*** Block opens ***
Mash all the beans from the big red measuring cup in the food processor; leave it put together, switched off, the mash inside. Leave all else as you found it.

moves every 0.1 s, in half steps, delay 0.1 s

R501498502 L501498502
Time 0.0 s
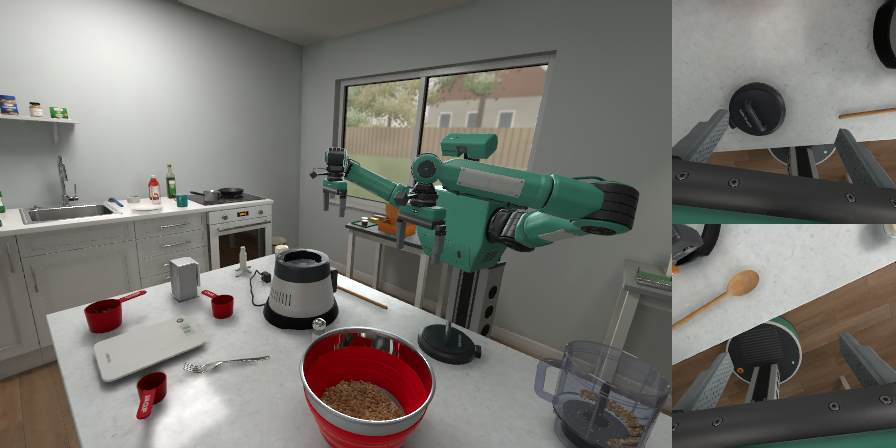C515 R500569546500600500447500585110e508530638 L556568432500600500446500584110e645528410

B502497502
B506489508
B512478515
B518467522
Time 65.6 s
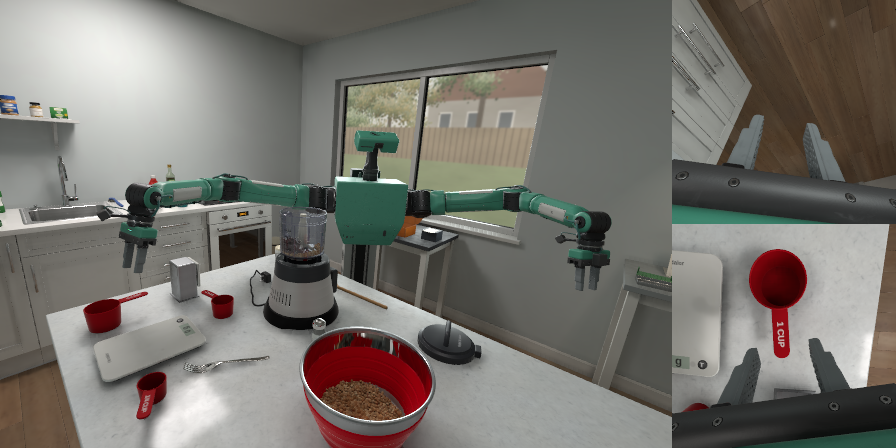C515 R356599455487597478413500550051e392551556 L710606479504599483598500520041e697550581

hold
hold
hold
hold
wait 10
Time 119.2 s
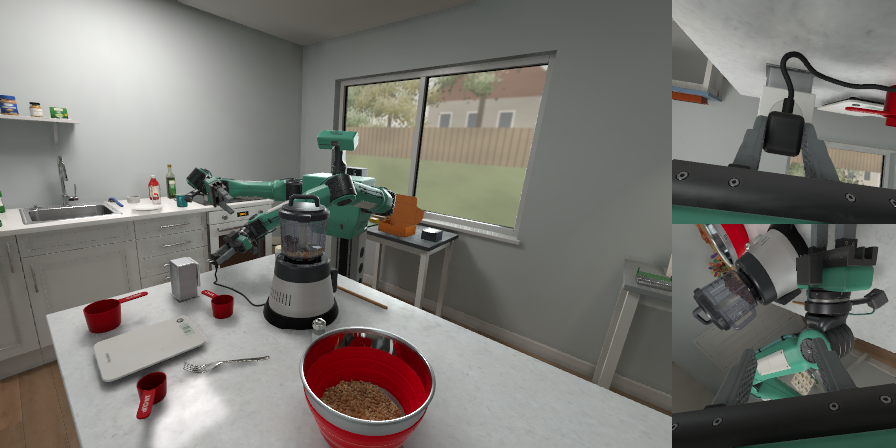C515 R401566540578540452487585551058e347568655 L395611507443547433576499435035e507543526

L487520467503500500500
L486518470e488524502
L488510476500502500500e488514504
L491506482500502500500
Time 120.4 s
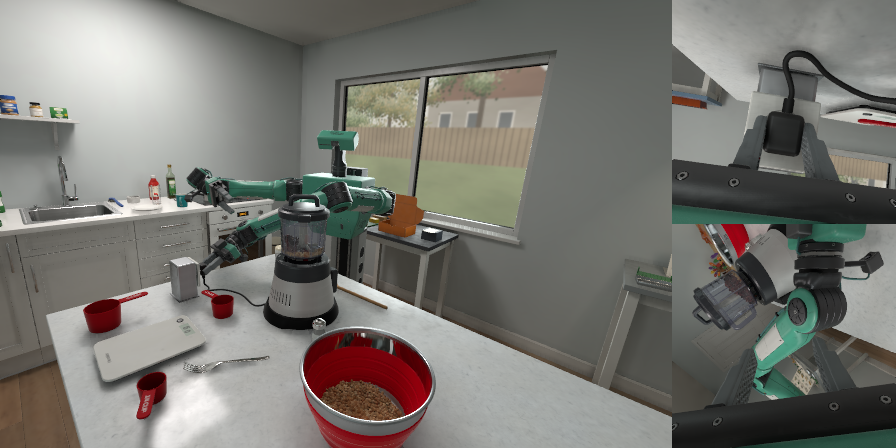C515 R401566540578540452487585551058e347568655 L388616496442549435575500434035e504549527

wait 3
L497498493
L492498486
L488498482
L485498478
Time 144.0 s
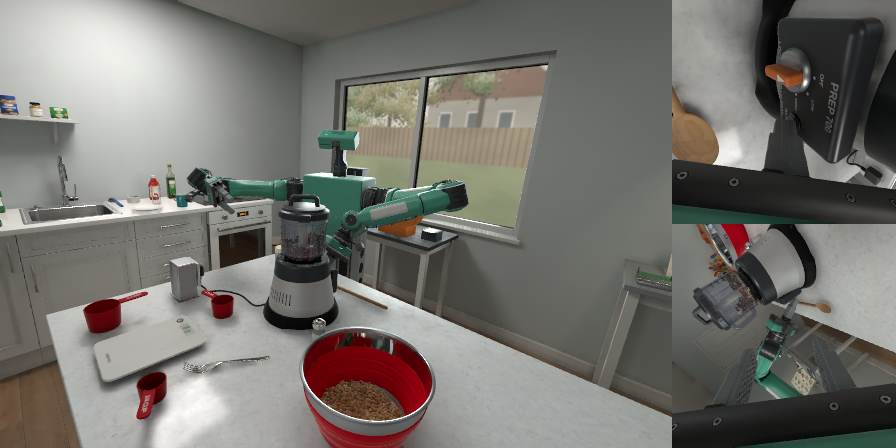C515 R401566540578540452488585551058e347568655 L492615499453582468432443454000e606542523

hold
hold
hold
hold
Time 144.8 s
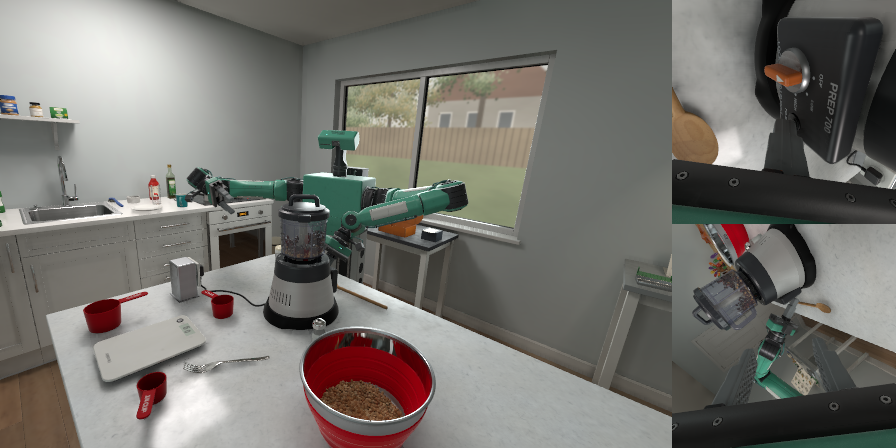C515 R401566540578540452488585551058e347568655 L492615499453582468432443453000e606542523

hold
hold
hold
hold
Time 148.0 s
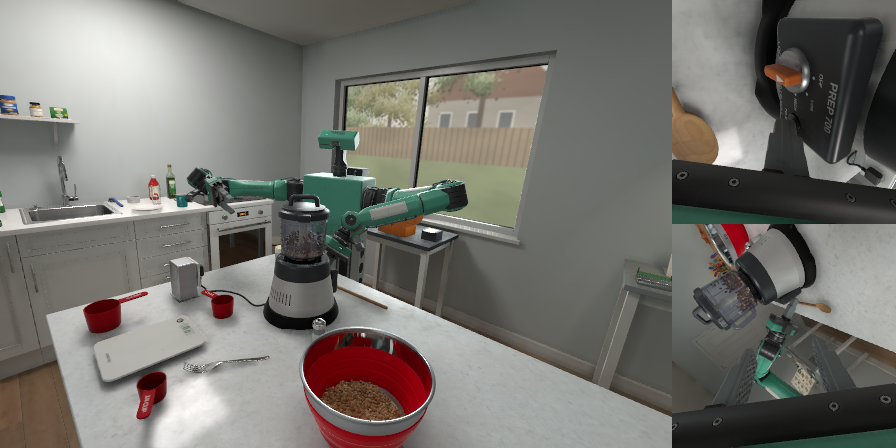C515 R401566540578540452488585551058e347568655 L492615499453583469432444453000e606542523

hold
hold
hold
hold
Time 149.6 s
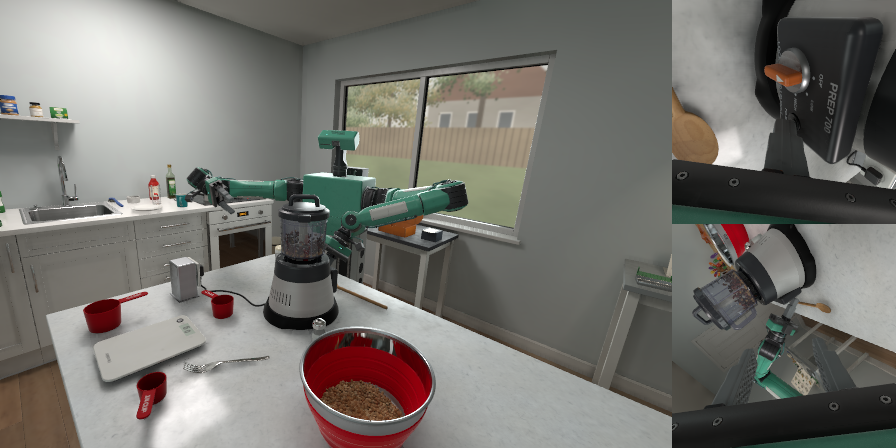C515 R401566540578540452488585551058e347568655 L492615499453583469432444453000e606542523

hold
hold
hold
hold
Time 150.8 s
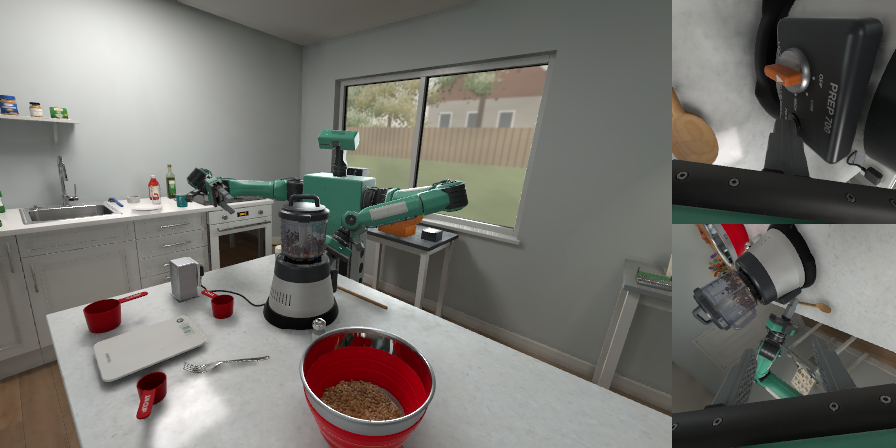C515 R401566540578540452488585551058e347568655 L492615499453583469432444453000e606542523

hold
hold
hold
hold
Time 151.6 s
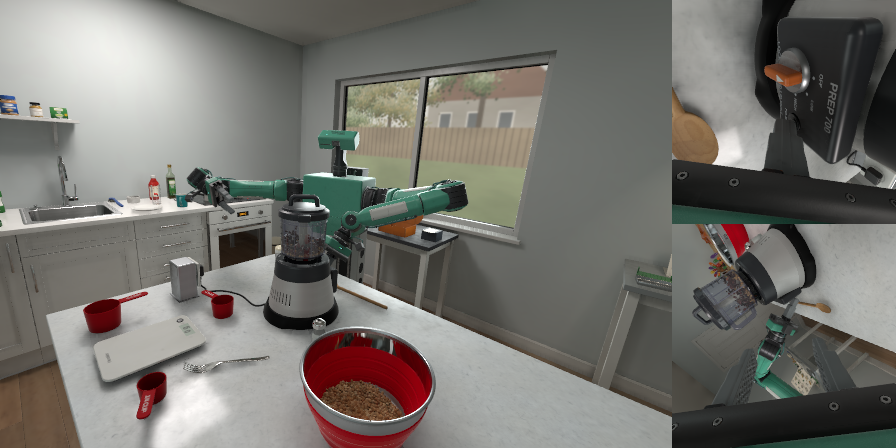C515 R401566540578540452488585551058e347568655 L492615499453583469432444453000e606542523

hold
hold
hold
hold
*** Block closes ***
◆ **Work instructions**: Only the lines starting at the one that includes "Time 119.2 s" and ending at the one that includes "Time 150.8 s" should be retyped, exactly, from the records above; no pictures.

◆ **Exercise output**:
Time 119.2 s
C515 R401566540578540452487585551058e347568655 L395611507443547433576499435035e507543526

L487520467503500500500
L486518470e488524502
L488510476500502500500e488514504
L491506482500502500500
Time 120.4 s
C515 R401566540578540452487585551058e347568655 L388616496442549435575500434035e504549527

wait 3
L497498493
L492498486
L488498482
L485498478
Time 144.0 s
C515 R401566540578540452488585551058e347568655 L492615499453582468432443454000e606542523

hold
hold
hold
hold
Time 144.8 s
C515 R401566540578540452488585551058e347568655 L492615499453582468432443453000e606542523

hold
hold
hold
hold
Time 148.0 s
C515 R401566540578540452488585551058e347568655 L492615499453583469432444453000e606542523

hold
hold
hold
hold
Time 149.6 s
C515 R401566540578540452488585551058e347568655 L492615499453583469432444453000e606542523

hold
hold
hold
hold
Time 150.8 s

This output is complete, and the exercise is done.